To solve the equations \(3^a = 9^b\) and \(4^{(a+b+2)b} = 16^{(ab)}\), we will follow these steps: ### Step 1: Simplify the first equation The first equation is \(3^a = 9^b\). We can express \(9\) as \(3^2\): \[ 9^b = (3^2)^b = 3^{2b} \] Thus, we can rewrite the equation as: \[ 3^a = 3^{2b} \] Since the bases are the same, we can equate the exponents: \[ a = 2b \quad \text{(1)} \] ### Step 2: Simplify the second equation The second equation is \(4^{(a+b+2)b} = 16^{(ab)}\).

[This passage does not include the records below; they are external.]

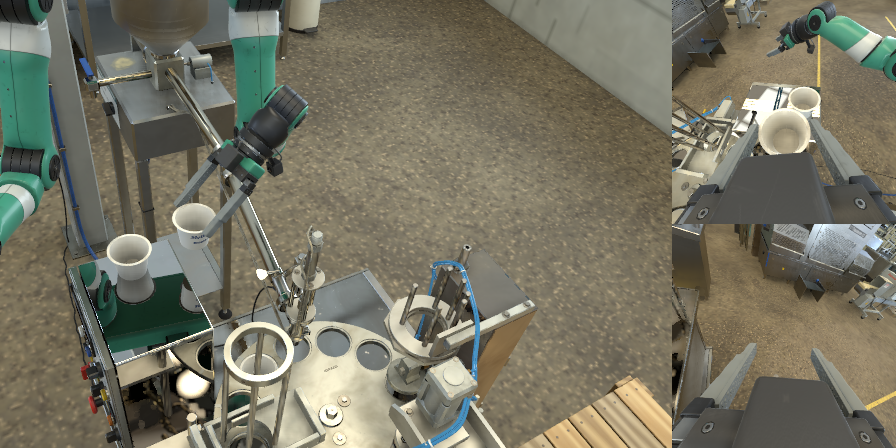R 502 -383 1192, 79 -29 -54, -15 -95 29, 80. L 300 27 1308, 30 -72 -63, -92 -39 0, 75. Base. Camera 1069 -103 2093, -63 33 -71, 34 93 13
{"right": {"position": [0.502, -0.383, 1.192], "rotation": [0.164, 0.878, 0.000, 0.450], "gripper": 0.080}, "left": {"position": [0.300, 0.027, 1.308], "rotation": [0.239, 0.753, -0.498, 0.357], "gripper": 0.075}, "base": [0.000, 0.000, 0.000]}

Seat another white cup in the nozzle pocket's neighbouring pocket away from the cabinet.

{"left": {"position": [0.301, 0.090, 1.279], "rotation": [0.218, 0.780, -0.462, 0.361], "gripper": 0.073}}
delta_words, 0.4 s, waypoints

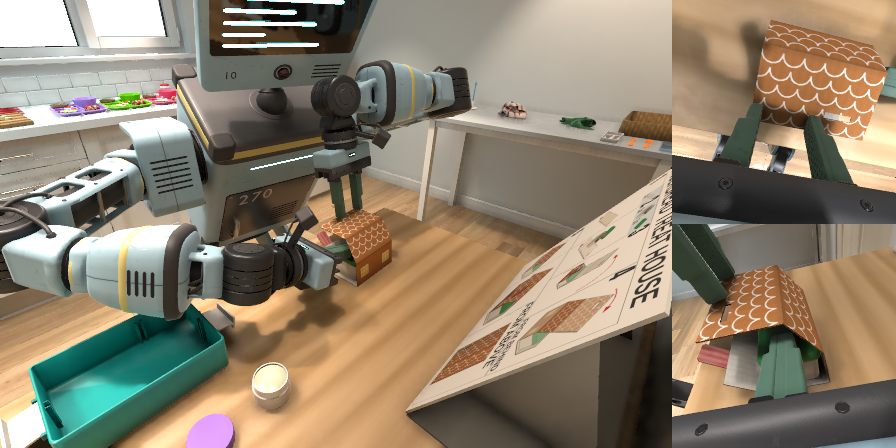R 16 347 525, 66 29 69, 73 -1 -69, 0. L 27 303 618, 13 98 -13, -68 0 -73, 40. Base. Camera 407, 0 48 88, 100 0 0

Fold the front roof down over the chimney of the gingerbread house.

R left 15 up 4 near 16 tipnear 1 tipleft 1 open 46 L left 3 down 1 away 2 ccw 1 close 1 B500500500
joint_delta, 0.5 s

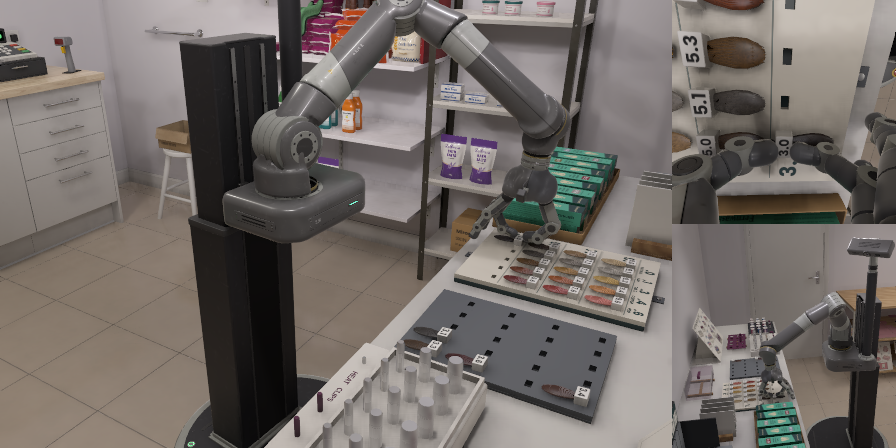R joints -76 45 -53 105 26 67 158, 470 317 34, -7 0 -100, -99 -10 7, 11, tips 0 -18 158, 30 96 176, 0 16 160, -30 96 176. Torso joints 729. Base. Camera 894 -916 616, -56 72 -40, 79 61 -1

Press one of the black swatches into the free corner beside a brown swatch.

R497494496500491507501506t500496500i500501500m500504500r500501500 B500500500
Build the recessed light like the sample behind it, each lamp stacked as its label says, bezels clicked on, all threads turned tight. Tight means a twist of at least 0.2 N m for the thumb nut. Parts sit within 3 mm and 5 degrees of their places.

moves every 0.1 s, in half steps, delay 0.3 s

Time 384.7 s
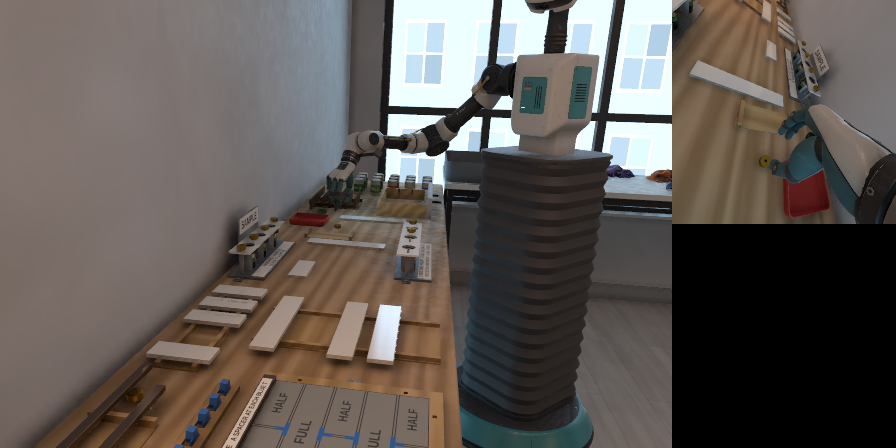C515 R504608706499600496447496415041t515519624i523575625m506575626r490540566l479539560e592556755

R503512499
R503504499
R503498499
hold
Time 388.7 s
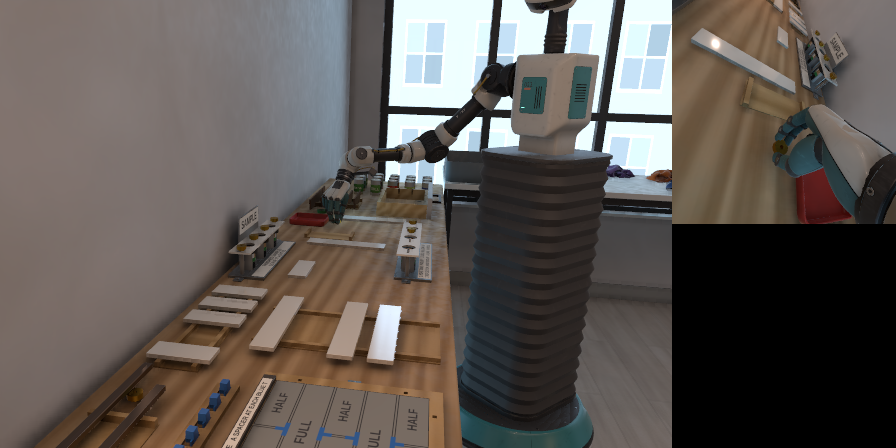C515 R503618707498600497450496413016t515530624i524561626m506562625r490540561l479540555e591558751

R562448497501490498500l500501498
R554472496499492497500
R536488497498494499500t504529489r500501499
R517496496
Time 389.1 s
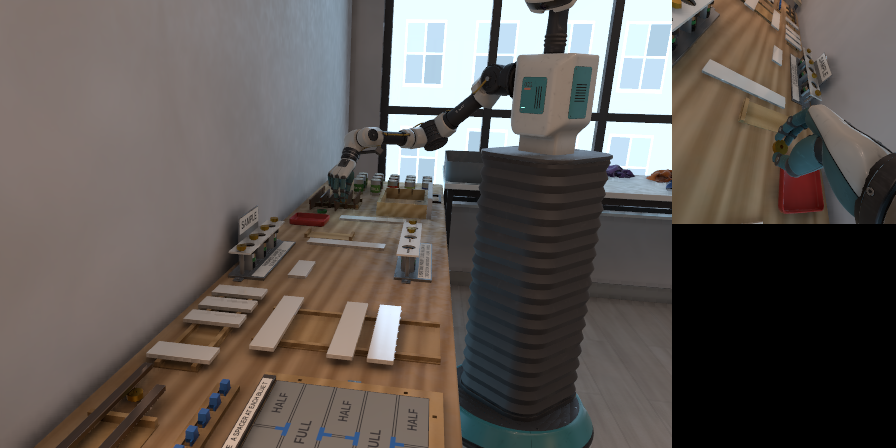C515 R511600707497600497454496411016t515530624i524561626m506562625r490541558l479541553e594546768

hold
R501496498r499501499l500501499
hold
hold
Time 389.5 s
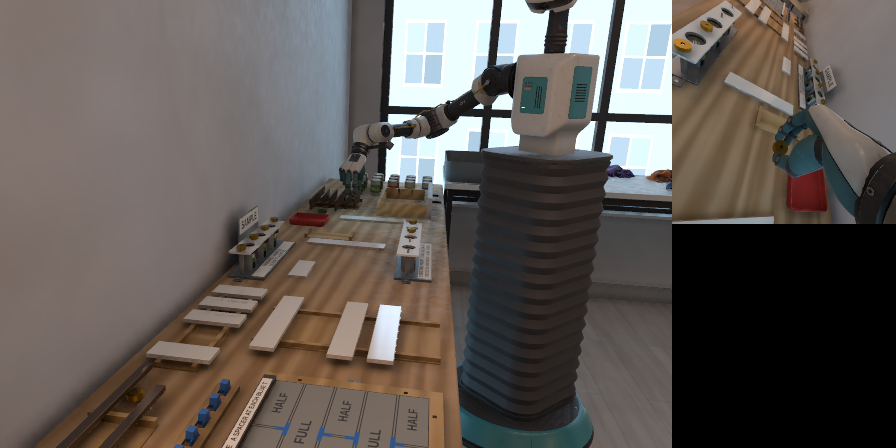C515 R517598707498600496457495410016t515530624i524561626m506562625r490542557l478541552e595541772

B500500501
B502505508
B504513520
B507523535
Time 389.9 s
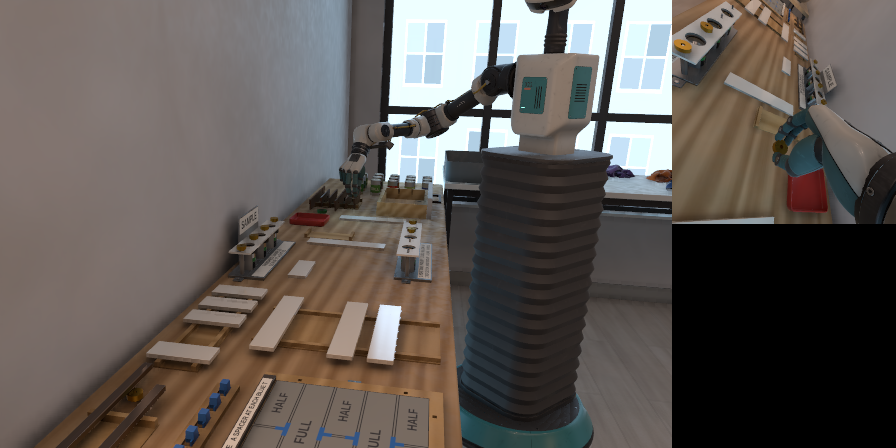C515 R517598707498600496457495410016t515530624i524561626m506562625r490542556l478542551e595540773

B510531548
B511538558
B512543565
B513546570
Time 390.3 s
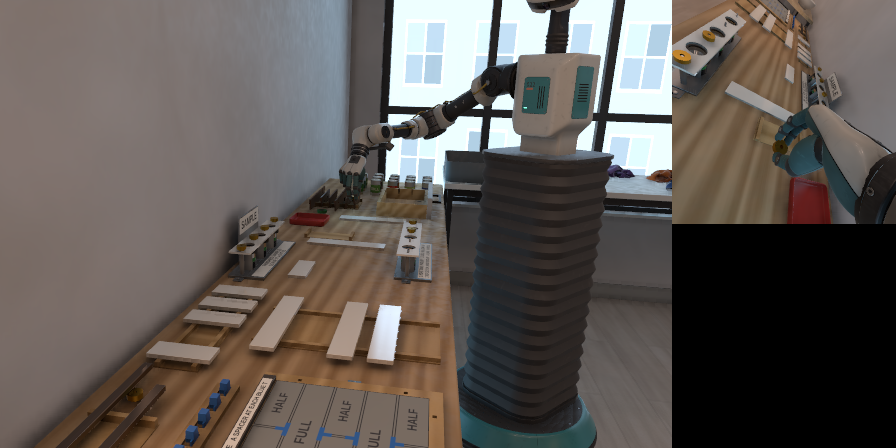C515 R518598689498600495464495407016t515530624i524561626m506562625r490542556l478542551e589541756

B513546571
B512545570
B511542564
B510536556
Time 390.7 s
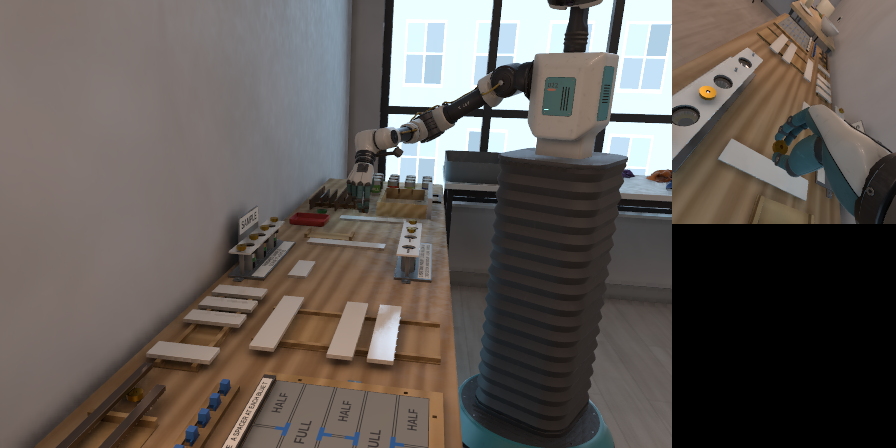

We can express \(16\) as \(4^2\): \[ 16^{(ab)} = (4^2)^{(ab)} = 4^{2ab} \] Now, we can rewrite the second equation as: \[ 4^{(a+b+2)b} = 4^{2ab} \] Again, since the bases are the same, we can equate the exponents: \[ (a+b+2)b = 2ab \quad \text{(2)} \] ### Step 3: Substitute equation (1) into equation (2) From equation (1), we have \(a = 2b\). We can substitute this into equation (2): \[ (2b + b + 2)b = 2(2b)b \] This simplifies to: \[ (3b + 2)b = 4b^2 \] Expanding the left side gives: \[ 3b^2 + 2b = 4b^2 \] ### Step 4: Rearrange and solve for \(b\) Rearranging the equation gives: \[ 3b^2 + 2b - 4b^2 = 0 \] This simplifies to: \[ -b^2 + 2b = 0 \] Factoring out \(b\): \[ b(-b + 2) = 0 \] Thus, we have two solutions: \[ b = 0 \quad \text{or} \quad b = 2 \] ### Step 5: Find corresponding values of \(a\) Using \(b = 0\) in equation (1): \[ a = 2b = 2(0) = 0 \] Using \(b = 2\) in equation (1): \[ a = 2b = 2(2) = 4 \] ### Step 6: Conclusion The values of \(a\) are \(0\) and \(4\). The problem asks for the value of \(a\), so we can conclude that: \[ \text{The value of } a \text{ can be either } 0 \text{ or } 4. \]